Zusätzlich sind Gates & Co Vorbilder für andere, besonders in der Tech-Szene: Microsoft und Google sind nur zwei Unternehmen, die in den letzten Jahren eigene medizinische Initiativen angestoßen haben. Andere, besonders aus der Pharmabranche, engagieren sich in Programmen der Weltgesundheitsorganisation. Wenn Unternehmen Gutes tun, ist natürlich zum Teil Eigennutz im Spiel – aber eben nicht nur.
Exportierte Krankheiten
Doch während mit dem Geld der Tech-Unternehmen in den Laboren der Industrieländer Krebs geheilt wird, sterben in Agbogbloshie, einem Stadtteil von Accra, Ghana, weiterhin Menschen langsam an Blei, Kadmium und Dioxinen, die sie aufnehmen, weil auf der dortigen Mülldeponie mit einfachsten Mitteln Kupfer und andere Metalle aus Elektronikschrott gewonnen werden. Ein beträchtlicher Teil der alten Computer, die in Westeuropa anfallen, gelangt nach Ghana.

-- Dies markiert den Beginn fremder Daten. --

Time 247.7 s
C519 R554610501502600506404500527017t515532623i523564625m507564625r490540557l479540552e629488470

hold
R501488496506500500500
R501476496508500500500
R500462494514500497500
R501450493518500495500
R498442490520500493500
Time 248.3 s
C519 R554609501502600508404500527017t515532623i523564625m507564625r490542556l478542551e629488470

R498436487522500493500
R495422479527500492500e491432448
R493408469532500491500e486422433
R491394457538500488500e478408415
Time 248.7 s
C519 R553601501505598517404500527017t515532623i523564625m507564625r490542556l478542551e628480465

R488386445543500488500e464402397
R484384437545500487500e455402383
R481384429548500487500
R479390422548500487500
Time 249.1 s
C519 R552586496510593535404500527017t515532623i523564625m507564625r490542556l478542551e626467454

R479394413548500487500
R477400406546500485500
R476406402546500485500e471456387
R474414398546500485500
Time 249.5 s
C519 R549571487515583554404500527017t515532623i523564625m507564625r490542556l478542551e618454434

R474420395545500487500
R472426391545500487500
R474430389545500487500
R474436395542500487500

Man könnte auch Hazaribagh in Bangladesch nennen, wo Chrom aus der Ledergerbung die Umwelt vergiftet, oder die weit verbreitete Goldgewinnung mit Quecksilber, die den indonesischen Teil Borneos zu einer der verschmutztesten Gegenden der Welt gemacht hat. Für 200 Millionen Menschen in den am wenigsten entwickelten Ländern ist extreme Umweltverschmutzung die höchste Gesundheitsgefahr. Die Diagnose ist immer die gleiche: Medizin allein wird die Betroffenen nicht gesund machen.
Auch die Infektionskrankheiten der Tropen, im Prinzip der klassische Anwendungsfall für die Spendengelder der Superreichen, sind nicht allein ein medizinisches Problem. Deswegen fließen beträchtliche Mittel eben nicht nur in die Heilung von HIV, Malaria oder Schistosomiasis, sondern auch in immer neue Initiativen, die Medikamente und andere Hilfsmittel zu jenen zu bringen, die keinen Zugang zu guter Gesundheitsvorsorge haben. Nicht umsonst fasst man einige der schlimmsten Seuchen der Welt unter dem Begriff "Armutskrankheiten" zusammen.

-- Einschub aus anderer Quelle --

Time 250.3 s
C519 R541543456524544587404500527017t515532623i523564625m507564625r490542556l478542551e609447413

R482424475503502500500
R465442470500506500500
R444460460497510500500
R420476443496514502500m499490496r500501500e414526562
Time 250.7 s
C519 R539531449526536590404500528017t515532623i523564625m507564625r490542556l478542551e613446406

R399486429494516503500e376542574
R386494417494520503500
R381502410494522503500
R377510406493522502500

Teil der Lösung – Teil des Problems?
Menschen wie Zuckerberg, Chan und Gates wissen das natürlich – ihre milliardenschweren Stiftungen finanzieren nicht nur Forschung. Zu ihren Zielen gehören auch Bildung, Entwicklung, Gleichheit und Gerechtigkeit. All diese Dinge, die Menschen jenseits von medizinischen Interventionen auf breiter Front gesünder machen.
Doch dieser Teilaspekt ist auch der Grund, weshalb Chan und Zuckerberg ihr ambitioniertes Ziel nicht erreichen werden. Diese Form der globalen Philanthropie, so viel Positives sie auch in einzelnen Bereichen bewirken mag, wird Krankheit und Leid nicht besiegen – denn sie selbst geht aus jener extremen Ungleichheit hervor, die Menschen weltweit krank macht. Man kann, um es auf den Punkt zu bringen, die tödliche Wirkung millionenfacher Armut nicht dadurch bekämpfen, dass einzelne Menschen unfassbar reich werden.

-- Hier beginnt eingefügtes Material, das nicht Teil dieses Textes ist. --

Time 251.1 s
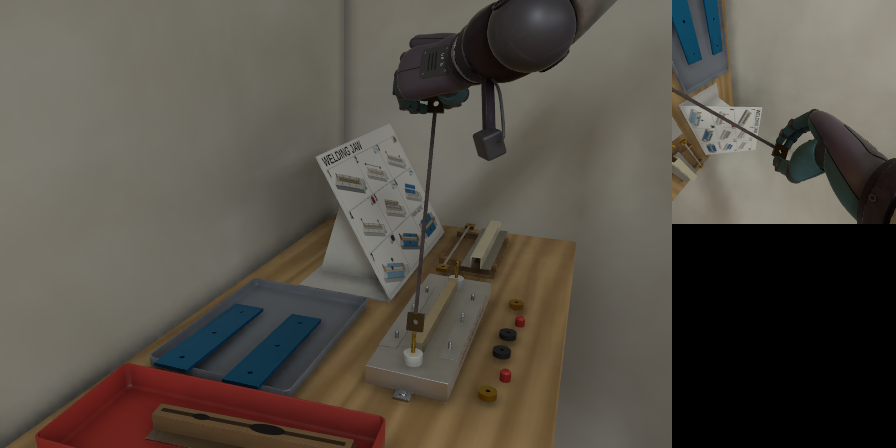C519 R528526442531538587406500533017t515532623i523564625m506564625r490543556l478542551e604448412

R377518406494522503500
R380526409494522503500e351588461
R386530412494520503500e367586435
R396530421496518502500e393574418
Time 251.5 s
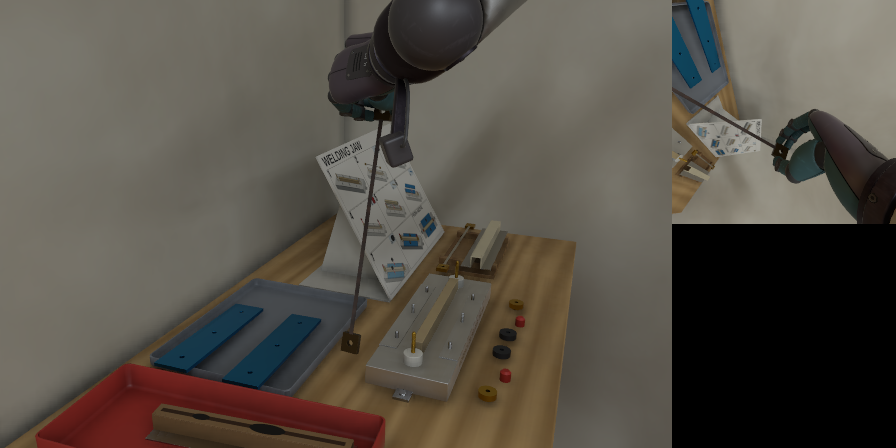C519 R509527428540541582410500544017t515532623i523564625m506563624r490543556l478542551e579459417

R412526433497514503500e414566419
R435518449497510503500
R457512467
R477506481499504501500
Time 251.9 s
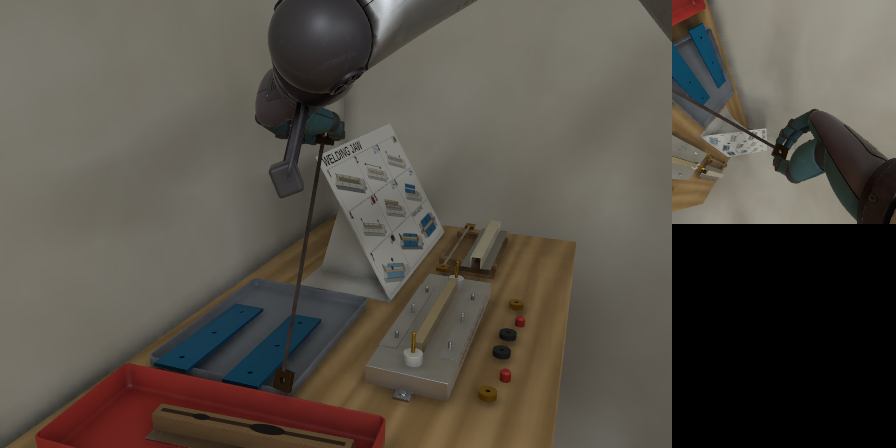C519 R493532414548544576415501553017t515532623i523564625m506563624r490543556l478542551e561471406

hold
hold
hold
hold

Kein Forschungszentrum der Welt wird Krebs besiegen, solange Menschen Dioxine aus brennendem Elektroschrott einatmen oder Chromat im Trinkwasser haben. Vor diesem Hintergrund ist das erklärte Ziel von Chans und Zuckerbergs Initiative, bis zum Jahr 2100 alle Krankheiten unter Kontrolle zu bringen, mit den gewählten Mitteln gar nicht erreichbar: Wie krank oder gesund die Menschheit am Ende des Jahrhunderts sein wird, entscheidet sich letztendlich nicht in biomedizinischen Labors.